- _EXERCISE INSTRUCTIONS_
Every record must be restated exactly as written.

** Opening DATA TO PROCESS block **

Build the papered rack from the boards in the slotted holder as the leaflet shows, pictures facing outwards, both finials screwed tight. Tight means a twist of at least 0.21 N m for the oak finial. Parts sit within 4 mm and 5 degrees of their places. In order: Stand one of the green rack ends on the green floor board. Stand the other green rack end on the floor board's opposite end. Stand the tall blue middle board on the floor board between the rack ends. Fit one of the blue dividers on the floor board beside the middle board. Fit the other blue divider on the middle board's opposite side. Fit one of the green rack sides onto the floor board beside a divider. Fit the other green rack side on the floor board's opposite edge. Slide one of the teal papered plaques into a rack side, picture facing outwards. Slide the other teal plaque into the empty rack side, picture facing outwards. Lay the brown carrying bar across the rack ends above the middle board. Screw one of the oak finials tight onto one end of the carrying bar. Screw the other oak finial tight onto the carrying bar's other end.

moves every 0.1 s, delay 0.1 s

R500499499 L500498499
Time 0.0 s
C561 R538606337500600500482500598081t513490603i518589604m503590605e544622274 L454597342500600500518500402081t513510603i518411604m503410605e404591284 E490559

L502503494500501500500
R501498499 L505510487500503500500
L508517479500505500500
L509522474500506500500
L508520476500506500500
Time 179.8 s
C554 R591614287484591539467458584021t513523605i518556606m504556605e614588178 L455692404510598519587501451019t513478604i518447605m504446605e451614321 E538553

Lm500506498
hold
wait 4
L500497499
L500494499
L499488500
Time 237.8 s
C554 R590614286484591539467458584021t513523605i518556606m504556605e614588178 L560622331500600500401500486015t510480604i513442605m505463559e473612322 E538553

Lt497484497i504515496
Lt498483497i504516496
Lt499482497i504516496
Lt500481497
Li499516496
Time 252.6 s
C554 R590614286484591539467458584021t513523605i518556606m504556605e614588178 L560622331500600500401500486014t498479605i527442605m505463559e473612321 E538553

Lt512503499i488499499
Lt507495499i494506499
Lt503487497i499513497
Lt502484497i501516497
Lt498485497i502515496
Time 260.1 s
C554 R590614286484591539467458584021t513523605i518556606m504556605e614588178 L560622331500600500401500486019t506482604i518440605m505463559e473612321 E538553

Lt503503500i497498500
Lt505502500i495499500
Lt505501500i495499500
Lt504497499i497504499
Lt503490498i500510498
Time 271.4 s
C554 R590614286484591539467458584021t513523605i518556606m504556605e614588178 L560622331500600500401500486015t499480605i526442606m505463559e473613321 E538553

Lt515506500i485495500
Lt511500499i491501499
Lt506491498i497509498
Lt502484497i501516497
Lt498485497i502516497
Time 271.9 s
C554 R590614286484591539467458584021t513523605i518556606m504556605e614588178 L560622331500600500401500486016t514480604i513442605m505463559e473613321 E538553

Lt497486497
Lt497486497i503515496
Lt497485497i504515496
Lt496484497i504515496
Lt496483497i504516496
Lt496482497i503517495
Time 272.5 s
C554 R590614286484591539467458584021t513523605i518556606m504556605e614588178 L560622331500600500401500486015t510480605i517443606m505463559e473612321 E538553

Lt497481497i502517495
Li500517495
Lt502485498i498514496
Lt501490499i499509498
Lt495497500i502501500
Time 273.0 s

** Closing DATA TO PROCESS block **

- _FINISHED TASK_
Build the papered rack from the boards in the slotted holder as the leaflet shows, pictures facing outwards, both finials screwed tight. Tight means a twist of at least 0.21 N m for the oak finial. Parts sit within 4 mm and 5 degrees of their places. In order: Stand one of the green rack ends on the green floor board. Stand the other green rack end on the floor board's opposite end. Stand the tall blue middle board on the floor board between the rack ends. Fit one of the blue dividers on the floor board beside the middle board. Fit the other blue divider on the middle board's opposite side. Fit one of the green rack sides onto the floor board beside a divider. Fit the other green rack side on the floor board's opposite edge. Slide one of the teal papered plaques into a rack side, picture facing outwards. Slide the other teal plaque into the empty rack side, picture facing outwards. Lay the brown carrying bar across the rack ends above the middle board. Screw one of the oak finials tight onto one end of the carrying bar. Screw the other oak finial tight onto the carrying bar's other end.

moves every 0.1 s, delay 0.1 s

R500499499 L500498499
Time 0.0 s
C561 R538606337500600500482500598081t513490603i518589604m503590605e544622274 L454597342500600500518500402081t513510603i518411604m503410605e404591284 E490559

L502503494500501500500
R501498499 L505510487500503500500
L508517479500505500500
L509522474500506500500
L508520476500506500500
Time 179.8 s
C554 R591614287484591539467458584021t513523605i518556606m504556605e614588178 L455692404510598519587501451019t513478604i518447605m504446605e451614321 E538553

Lm500506498
hold
wait 4
L500497499
L500494499
L499488500
Time 237.8 s
C554 R590614286484591539467458584021t513523605i518556606m504556605e614588178 L560622331500600500401500486015t510480604i513442605m505463559e473612322 E538553

Lt497484497i504515496
Lt498483497i504516496
Lt499482497i504516496
Lt500481497
Li499516496
Time 252.6 s
C554 R590614286484591539467458584021t513523605i518556606m504556605e614588178 L560622331500600500401500486014t498479605i527442605m505463559e473612321 E538553

Lt512503499i488499499
Lt507495499i494506499
Lt503487497i499513497
Lt502484497i501516497
Lt498485497i502515496
Time 260.1 s
C554 R590614286484591539467458584021t513523605i518556606m504556605e614588178 L560622331500600500401500486019t506482604i518440605m505463559e473612321 E538553

Lt503503500i497498500
Lt505502500i495499500
Lt505501500i495499500
Lt504497499i497504499
Lt503490498i500510498
Time 271.4 s
C554 R590614286484591539467458584021t513523605i518556606m504556605e614588178 L560622331500600500401500486015t499480605i526442606m505463559e473613321 E538553

Lt515506500i485495500
Lt511500499i491501499
Lt506491498i497509498
Lt502484497i501516497
Lt498485497i502516497
Time 271.9 s
C554 R590614286484591539467458584021t513523605i518556606m504556605e614588178 L560622331500600500401500486016t514480604i513442605m505463559e473613321 E538553

Lt497486497
Lt497486497i503515496
Lt497485497i504515496
Lt496484497i504515496
Lt496483497i504516496
Lt496482497i503517495
Time 272.5 s
C554 R590614286484591539467458584021t513523605i518556606m504556605e614588178 L560622331500600500401500486015t510480605i517443606m505463559e473612321 E538553

Lt497481497i502517495
Li500517495
Lt502485498i498514496
Lt501490499i499509498
Lt495497500i502501500
Time 273.0 s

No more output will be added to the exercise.